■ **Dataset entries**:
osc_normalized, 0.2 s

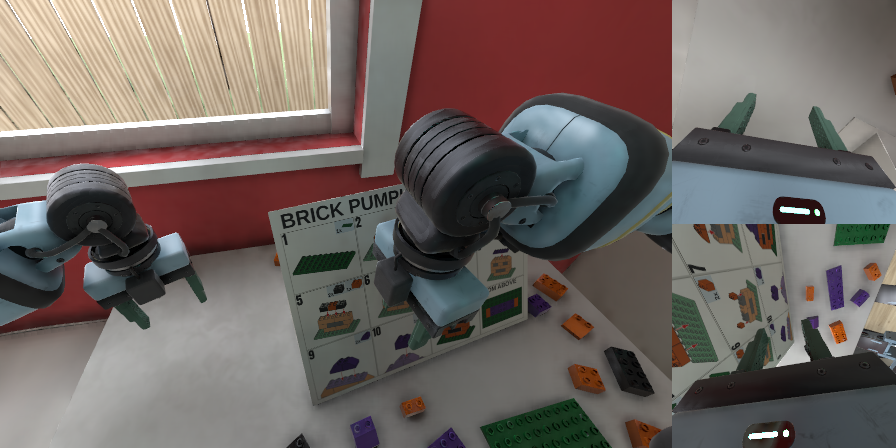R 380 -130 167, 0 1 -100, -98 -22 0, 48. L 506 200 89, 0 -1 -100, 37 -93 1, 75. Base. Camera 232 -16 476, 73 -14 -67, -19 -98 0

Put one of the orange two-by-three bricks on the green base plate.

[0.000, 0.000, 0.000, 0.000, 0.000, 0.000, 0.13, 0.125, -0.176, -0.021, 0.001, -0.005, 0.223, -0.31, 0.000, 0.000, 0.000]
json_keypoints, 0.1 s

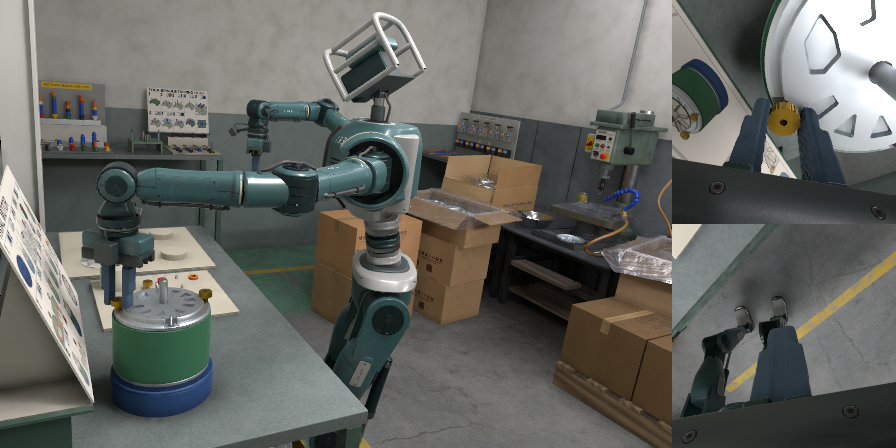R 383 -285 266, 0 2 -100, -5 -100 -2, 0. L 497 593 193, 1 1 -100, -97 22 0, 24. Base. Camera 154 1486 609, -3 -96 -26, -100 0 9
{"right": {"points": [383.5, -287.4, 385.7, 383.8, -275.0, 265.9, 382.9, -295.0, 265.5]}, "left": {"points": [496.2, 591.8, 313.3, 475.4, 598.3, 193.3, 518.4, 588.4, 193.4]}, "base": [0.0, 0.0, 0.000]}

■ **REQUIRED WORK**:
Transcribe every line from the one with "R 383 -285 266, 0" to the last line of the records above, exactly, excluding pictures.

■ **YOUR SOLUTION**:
R 383 -285 266, 0 2 -100, -5 -100 -2, 0. L 497 593 193, 1 1 -100, -97 22 0, 24. Base. Camera 154 1486 609, -3 -96 -26, -100 0 9
{"right": {"points": [383.5, -287.4, 385.7, 383.8, -275.0, 265.9, 382.9, -295.0, 265.5]}, "left": {"points": [496.2, 591.8, 313.3, 475.4, 598.3, 193.3, 518.4, 588.4, 193.4]}, "base": [0.0, 0.0, 0.000]}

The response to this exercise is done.